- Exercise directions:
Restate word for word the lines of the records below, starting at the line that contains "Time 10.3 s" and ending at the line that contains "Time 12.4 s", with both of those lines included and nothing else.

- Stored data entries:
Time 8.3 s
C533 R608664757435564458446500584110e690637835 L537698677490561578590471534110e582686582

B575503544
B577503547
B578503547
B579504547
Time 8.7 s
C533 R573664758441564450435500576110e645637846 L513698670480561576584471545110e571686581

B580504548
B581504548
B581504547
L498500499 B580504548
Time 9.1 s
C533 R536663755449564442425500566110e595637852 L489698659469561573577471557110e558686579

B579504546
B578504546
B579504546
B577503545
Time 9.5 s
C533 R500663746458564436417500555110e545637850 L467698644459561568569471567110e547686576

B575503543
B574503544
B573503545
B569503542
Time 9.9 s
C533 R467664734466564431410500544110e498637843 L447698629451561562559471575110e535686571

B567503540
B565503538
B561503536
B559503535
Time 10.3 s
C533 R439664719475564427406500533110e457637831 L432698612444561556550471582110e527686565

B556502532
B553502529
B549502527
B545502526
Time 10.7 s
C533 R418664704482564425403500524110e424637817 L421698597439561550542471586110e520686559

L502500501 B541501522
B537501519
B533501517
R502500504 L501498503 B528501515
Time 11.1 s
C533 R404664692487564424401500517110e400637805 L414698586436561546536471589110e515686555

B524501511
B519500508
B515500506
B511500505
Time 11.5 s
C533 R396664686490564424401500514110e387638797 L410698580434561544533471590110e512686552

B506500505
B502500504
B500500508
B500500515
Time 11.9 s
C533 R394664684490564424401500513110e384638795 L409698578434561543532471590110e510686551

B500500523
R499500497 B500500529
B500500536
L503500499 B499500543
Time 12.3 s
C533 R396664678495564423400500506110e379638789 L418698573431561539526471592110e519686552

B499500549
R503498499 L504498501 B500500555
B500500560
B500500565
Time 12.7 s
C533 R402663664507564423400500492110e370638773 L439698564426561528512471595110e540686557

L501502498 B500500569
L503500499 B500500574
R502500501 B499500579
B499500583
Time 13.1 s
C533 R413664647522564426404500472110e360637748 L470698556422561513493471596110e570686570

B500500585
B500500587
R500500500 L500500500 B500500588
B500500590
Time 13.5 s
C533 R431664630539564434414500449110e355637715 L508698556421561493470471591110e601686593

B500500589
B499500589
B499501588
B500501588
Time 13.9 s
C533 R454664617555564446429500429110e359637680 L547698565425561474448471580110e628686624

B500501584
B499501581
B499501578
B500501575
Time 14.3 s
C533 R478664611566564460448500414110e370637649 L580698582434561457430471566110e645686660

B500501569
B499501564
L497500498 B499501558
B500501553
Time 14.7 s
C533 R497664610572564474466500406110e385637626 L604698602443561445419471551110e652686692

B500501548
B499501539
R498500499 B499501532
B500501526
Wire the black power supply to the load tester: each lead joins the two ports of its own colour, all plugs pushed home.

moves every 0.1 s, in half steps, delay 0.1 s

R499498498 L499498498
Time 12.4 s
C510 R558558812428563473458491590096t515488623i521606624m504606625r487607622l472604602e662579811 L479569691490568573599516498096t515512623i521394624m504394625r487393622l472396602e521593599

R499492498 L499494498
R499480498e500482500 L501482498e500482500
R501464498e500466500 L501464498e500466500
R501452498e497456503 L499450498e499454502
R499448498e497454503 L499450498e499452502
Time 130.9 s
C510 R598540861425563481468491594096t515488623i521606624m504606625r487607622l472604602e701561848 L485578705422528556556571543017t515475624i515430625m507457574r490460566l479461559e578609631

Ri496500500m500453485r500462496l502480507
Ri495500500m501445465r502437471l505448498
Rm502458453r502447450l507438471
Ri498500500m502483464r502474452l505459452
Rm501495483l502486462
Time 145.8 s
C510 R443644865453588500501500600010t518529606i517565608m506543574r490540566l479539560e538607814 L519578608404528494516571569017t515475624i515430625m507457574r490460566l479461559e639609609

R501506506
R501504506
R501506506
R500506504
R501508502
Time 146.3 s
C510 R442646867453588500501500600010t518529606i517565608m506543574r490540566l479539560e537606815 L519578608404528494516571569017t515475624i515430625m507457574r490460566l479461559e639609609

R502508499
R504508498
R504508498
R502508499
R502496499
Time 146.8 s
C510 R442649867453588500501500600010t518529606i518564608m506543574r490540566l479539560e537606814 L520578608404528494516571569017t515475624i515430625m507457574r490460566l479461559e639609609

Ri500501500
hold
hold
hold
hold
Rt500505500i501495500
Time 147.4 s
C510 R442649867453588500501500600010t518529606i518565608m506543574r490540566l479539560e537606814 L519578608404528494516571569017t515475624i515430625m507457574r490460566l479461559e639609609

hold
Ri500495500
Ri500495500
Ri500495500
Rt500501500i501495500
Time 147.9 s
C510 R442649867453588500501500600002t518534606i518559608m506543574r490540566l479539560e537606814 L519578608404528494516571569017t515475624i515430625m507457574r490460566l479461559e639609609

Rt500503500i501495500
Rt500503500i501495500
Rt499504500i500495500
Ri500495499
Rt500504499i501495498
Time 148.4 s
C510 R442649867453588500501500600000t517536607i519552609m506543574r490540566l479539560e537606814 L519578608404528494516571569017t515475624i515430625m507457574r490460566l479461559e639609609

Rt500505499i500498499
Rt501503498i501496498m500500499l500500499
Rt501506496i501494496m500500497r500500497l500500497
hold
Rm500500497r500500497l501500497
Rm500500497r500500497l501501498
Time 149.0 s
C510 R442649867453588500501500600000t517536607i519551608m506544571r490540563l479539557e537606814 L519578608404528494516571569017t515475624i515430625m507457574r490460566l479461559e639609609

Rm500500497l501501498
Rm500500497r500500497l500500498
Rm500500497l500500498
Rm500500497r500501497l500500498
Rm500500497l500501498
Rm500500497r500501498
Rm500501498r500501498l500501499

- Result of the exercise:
Time 10.3 s
C533 R439664719475564427406500533110e457637831 L432698612444561556550471582110e527686565

B556502532
B553502529
B549502527
B545502526
Time 10.7 s
C533 R418664704482564425403500524110e424637817 L421698597439561550542471586110e520686559

L502500501 B541501522
B537501519
B533501517
R502500504 L501498503 B528501515
Time 11.1 s
C533 R404664692487564424401500517110e400637805 L414698586436561546536471589110e515686555

B524501511
B519500508
B515500506
B511500505
Time 11.5 s
C533 R396664686490564424401500514110e387638797 L410698580434561544533471590110e512686552

B506500505
B502500504
B500500508
B500500515
Time 11.9 s
C533 R394664684490564424401500513110e384638795 L409698578434561543532471590110e510686551

B500500523
R499500497 B500500529
B500500536
L503500499 B499500543
Time 12.3 s
C533 R396664678495564423400500506110e379638789 L418698573431561539526471592110e519686552

B499500549
R503498499 L504498501 B500500555
B500500560
B500500565
Time 12.7 s
C533 R402663664507564423400500492110e370638773 L439698564426561528512471595110e540686557

L501502498 B500500569
L503500499 B500500574
R502500501 B499500579
B499500583
Time 13.1 s
C533 R413664647522564426404500472110e360637748 L470698556422561513493471596110e570686570

B500500585
B500500587
R500500500 L500500500 B500500588
B500500590
Time 13.5 s
C533 R431664630539564434414500449110e355637715 L508698556421561493470471591110e601686593

B500500589
B499500589
B499501588
B500501588
Time 13.9 s
C533 R454664617555564446429500429110e359637680 L547698565425561474448471580110e628686624

B500501584
B499501581
B499501578
B500501575
Time 14.3 s
C533 R478664611566564460448500414110e370637649 L580698582434561457430471566110e645686660

B500501569
B499501564
L497500498 B499501558
B500501553
Time 14.7 s
C533 R497664610572564474466500406110e385637626 L604698602443561445419471551110e652686692

B500501548
B499501539
R498500499 B499501532
B500501526
Wire the black power supply to the load tester: each lead joins the two ports of its own colour, all plugs pushed home.

moves every 0.1 s, in half steps, delay 0.1 s

R499498498 L499498498
Time 12.4 s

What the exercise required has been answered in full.